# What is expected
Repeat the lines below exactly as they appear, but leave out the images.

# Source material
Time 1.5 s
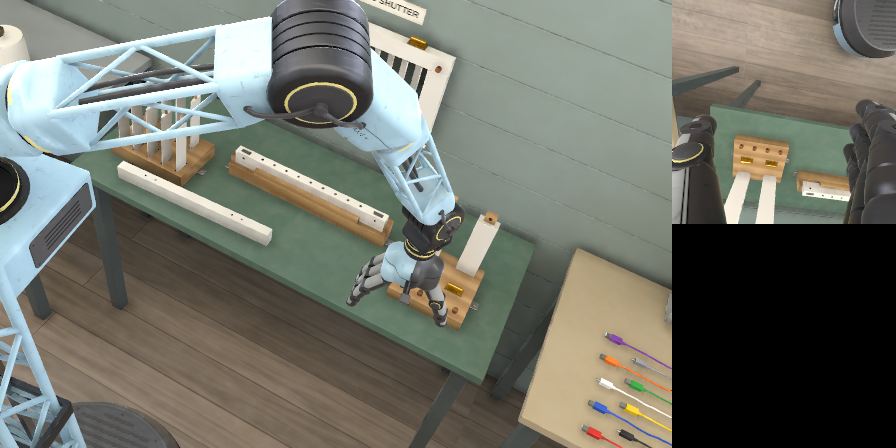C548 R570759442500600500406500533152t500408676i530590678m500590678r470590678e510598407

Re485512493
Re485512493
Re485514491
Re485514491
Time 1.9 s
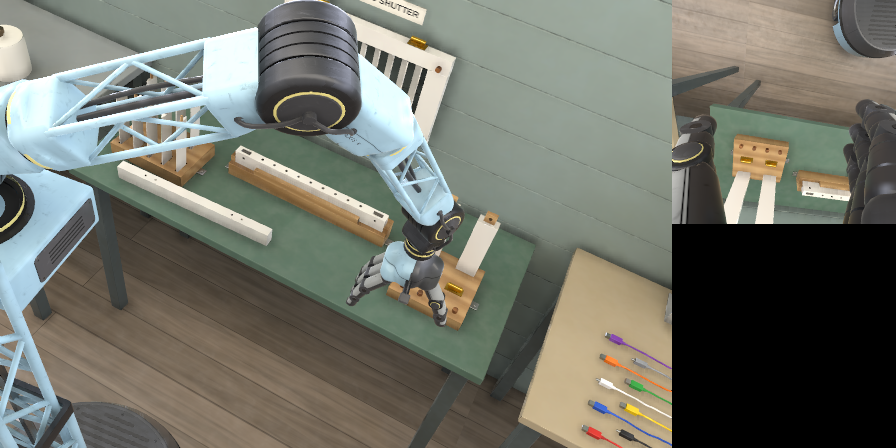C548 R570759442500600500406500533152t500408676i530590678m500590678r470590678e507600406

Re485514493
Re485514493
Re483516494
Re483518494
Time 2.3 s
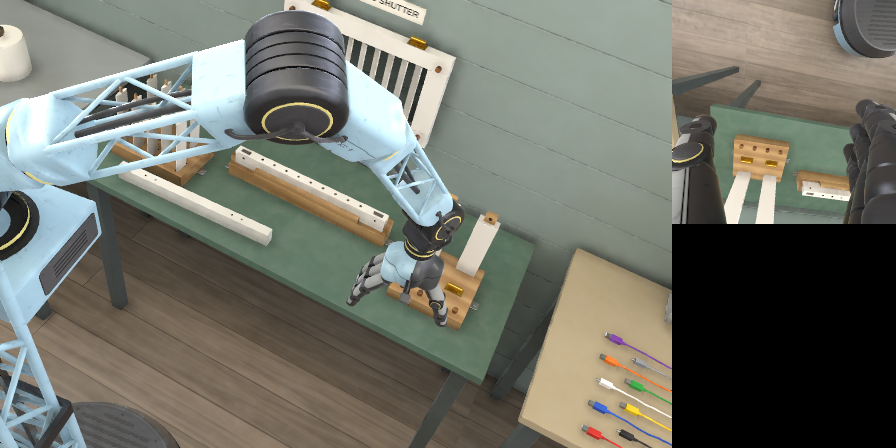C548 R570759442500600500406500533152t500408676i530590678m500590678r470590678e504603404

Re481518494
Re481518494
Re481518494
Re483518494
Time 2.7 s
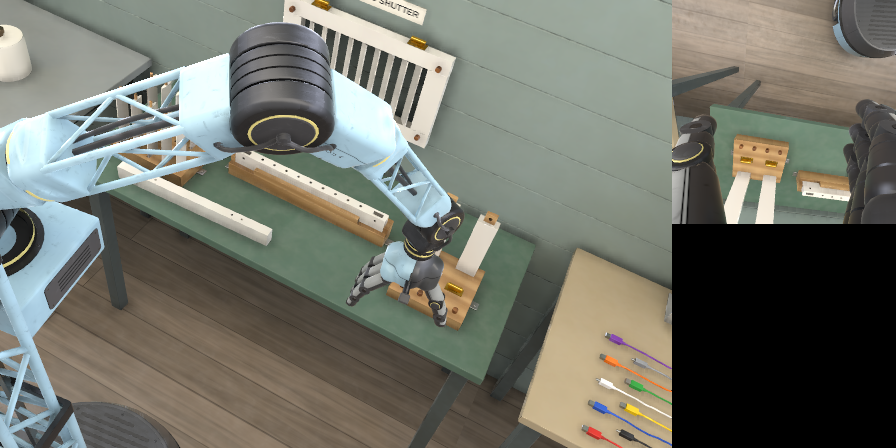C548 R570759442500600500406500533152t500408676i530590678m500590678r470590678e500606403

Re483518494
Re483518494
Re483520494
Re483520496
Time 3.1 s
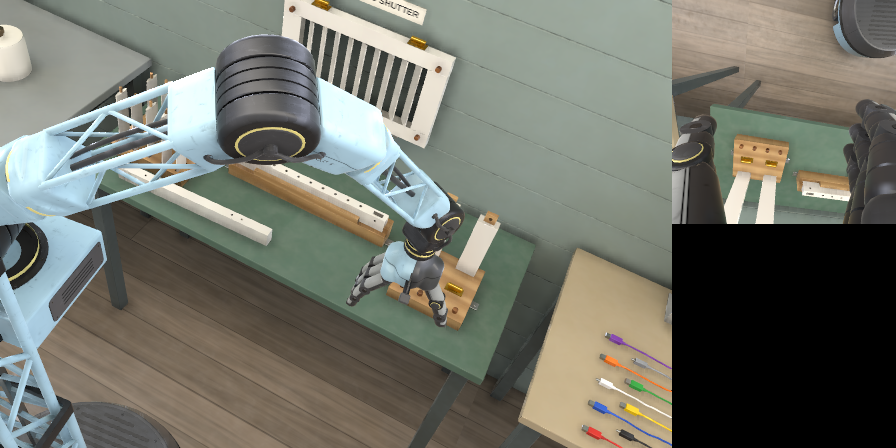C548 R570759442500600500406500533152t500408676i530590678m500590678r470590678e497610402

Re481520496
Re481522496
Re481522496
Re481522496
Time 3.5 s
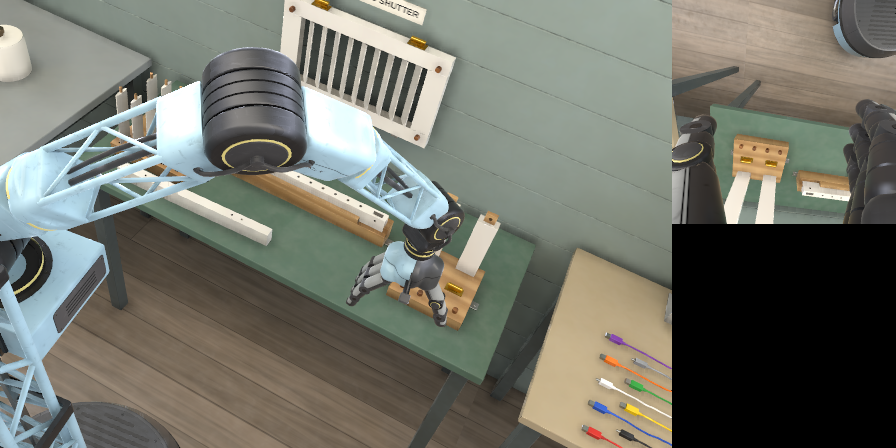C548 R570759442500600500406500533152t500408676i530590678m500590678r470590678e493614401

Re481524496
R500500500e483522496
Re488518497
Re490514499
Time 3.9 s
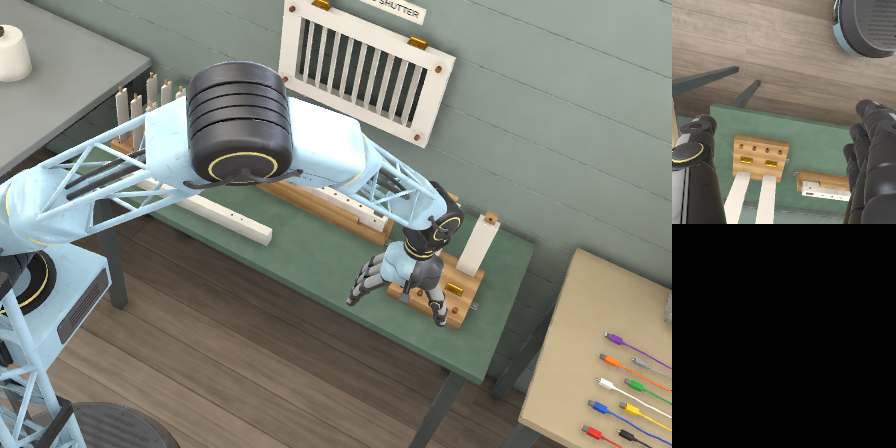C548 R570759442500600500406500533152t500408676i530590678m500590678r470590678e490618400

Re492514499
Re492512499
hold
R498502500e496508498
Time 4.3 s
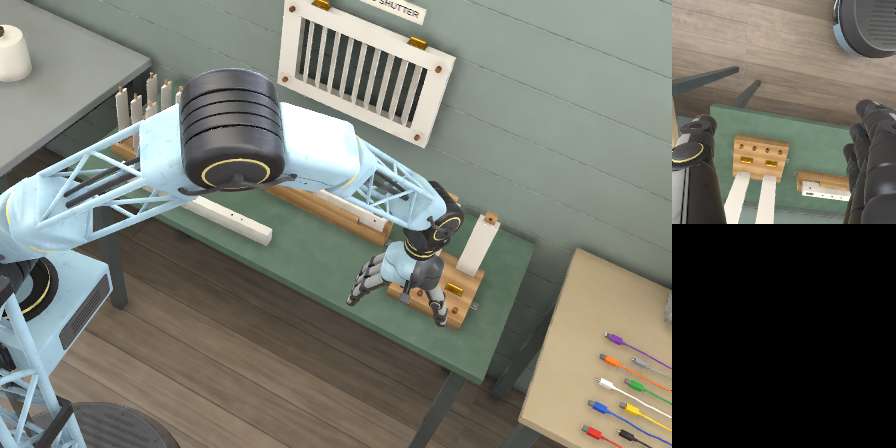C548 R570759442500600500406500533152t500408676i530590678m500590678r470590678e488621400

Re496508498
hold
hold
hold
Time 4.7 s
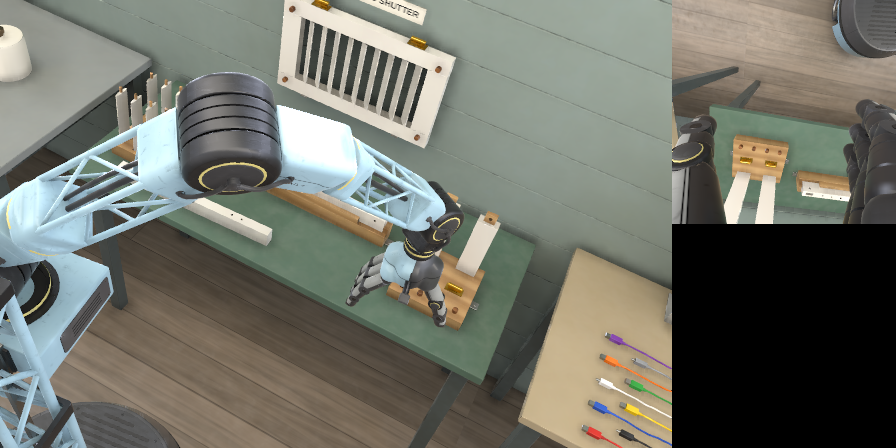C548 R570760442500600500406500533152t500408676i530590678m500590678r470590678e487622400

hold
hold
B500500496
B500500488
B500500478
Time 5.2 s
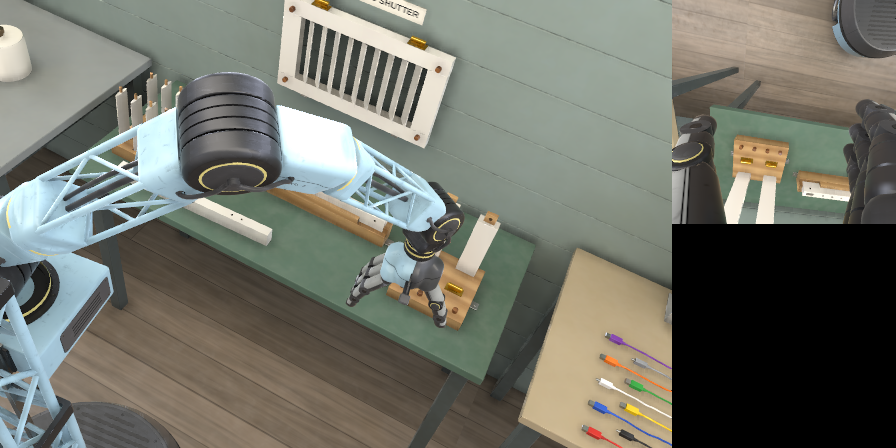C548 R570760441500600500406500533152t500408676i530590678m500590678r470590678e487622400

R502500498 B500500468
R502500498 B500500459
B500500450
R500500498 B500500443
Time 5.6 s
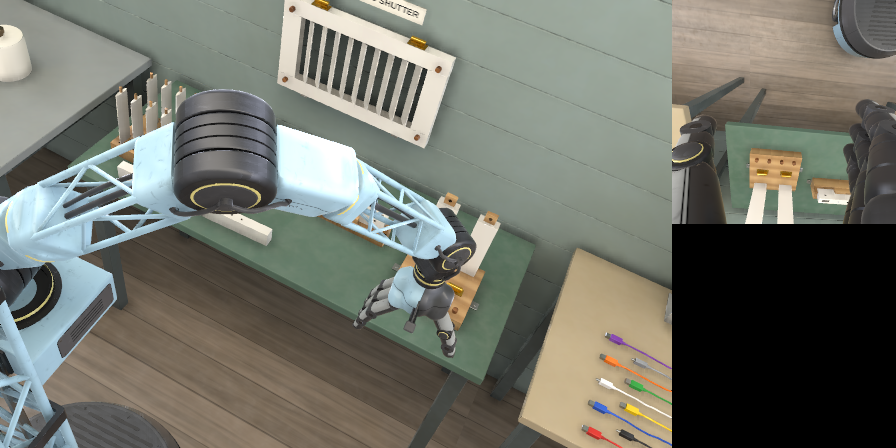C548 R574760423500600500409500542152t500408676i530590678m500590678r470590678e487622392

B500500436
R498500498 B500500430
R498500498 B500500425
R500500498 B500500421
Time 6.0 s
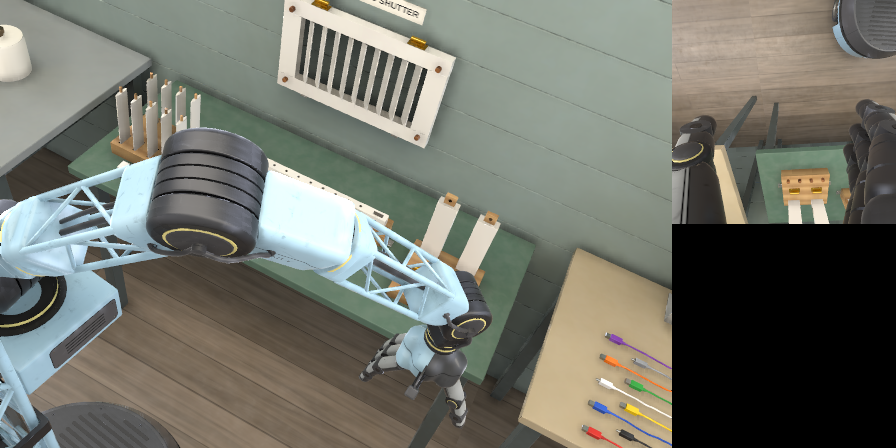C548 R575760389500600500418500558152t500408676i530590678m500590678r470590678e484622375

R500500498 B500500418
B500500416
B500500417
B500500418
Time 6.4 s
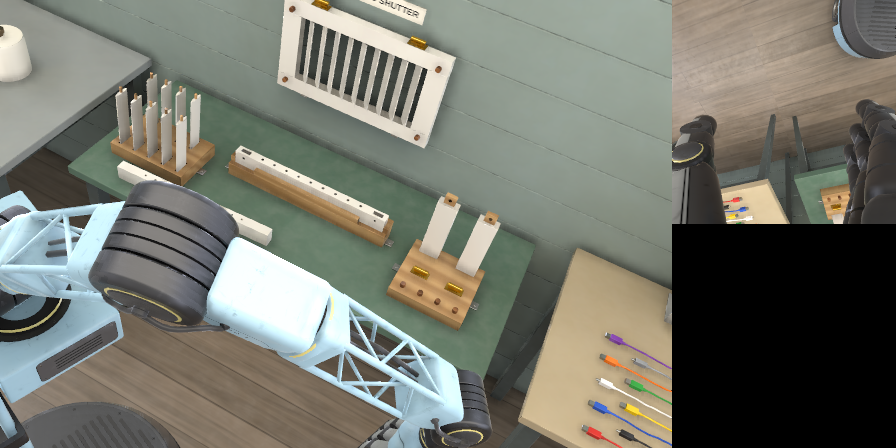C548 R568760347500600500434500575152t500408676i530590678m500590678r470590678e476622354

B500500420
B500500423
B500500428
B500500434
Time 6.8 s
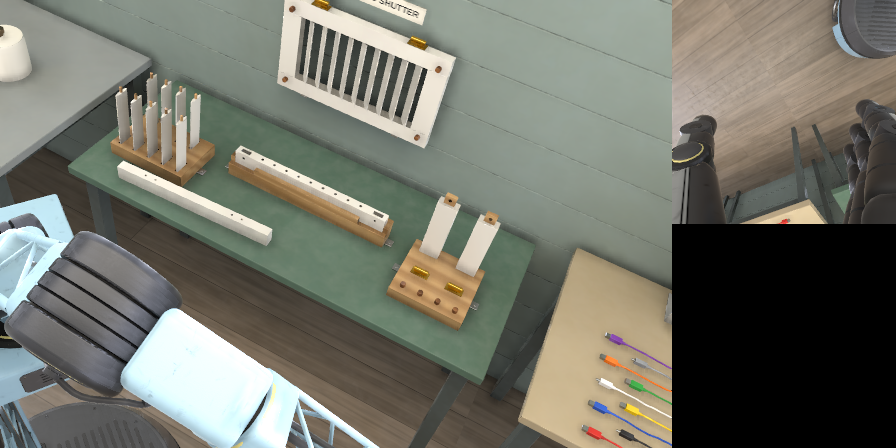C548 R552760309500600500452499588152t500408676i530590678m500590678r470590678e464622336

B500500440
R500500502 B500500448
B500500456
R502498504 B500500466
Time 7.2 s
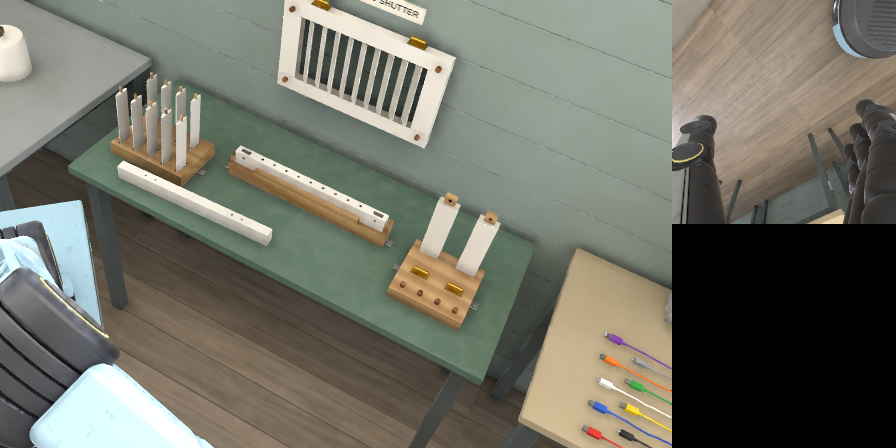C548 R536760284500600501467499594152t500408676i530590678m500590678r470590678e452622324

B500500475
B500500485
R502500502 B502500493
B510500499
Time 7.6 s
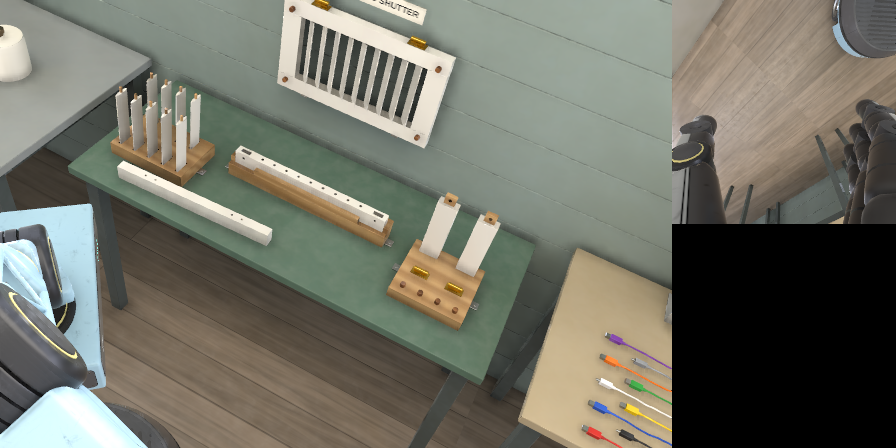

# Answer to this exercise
Time 1.5 s
C548 R570759442500600500406500533152t500408676i530590678m500590678r470590678e510598407

Re485512493
Re485512493
Re485514491
Re485514491
Time 1.9 s
C548 R570759442500600500406500533152t500408676i530590678m500590678r470590678e507600406

Re485514493
Re485514493
Re483516494
Re483518494
Time 2.3 s
C548 R570759442500600500406500533152t500408676i530590678m500590678r470590678e504603404

Re481518494
Re481518494
Re481518494
Re483518494
Time 2.7 s
C548 R570759442500600500406500533152t500408676i530590678m500590678r470590678e500606403

Re483518494
Re483518494
Re483520494
Re483520496
Time 3.1 s
C548 R570759442500600500406500533152t500408676i530590678m500590678r470590678e497610402

Re481520496
Re481522496
Re481522496
Re481522496
Time 3.5 s
C548 R570759442500600500406500533152t500408676i530590678m500590678r470590678e493614401

Re481524496
R500500500e483522496
Re488518497
Re490514499
Time 3.9 s
C548 R570759442500600500406500533152t500408676i530590678m500590678r470590678e490618400

Re492514499
Re492512499
hold
R498502500e496508498
Time 4.3 s
C548 R570759442500600500406500533152t500408676i530590678m500590678r470590678e488621400

Re496508498
hold
hold
hold
Time 4.7 s
C548 R570760442500600500406500533152t500408676i530590678m500590678r470590678e487622400

hold
hold
B500500496
B500500488
B500500478
Time 5.2 s
C548 R570760441500600500406500533152t500408676i530590678m500590678r470590678e487622400

R502500498 B500500468
R502500498 B500500459
B500500450
R500500498 B500500443
Time 5.6 s
C548 R574760423500600500409500542152t500408676i530590678m500590678r470590678e487622392

B500500436
R498500498 B500500430
R498500498 B500500425
R500500498 B500500421
Time 6.0 s
C548 R575760389500600500418500558152t500408676i530590678m500590678r470590678e484622375

R500500498 B500500418
B500500416
B500500417
B500500418
Time 6.4 s
C548 R568760347500600500434500575152t500408676i530590678m500590678r470590678e476622354

B500500420
B500500423
B500500428
B500500434
Time 6.8 s
C548 R552760309500600500452499588152t500408676i530590678m500590678r470590678e464622336

B500500440
R500500502 B500500448
B500500456
R502498504 B500500466
Time 7.2 s
C548 R536760284500600501467499594152t500408676i530590678m500590678r470590678e452622324

B500500475
B500500485
R502500502 B502500493
B510500499
Time 7.6 s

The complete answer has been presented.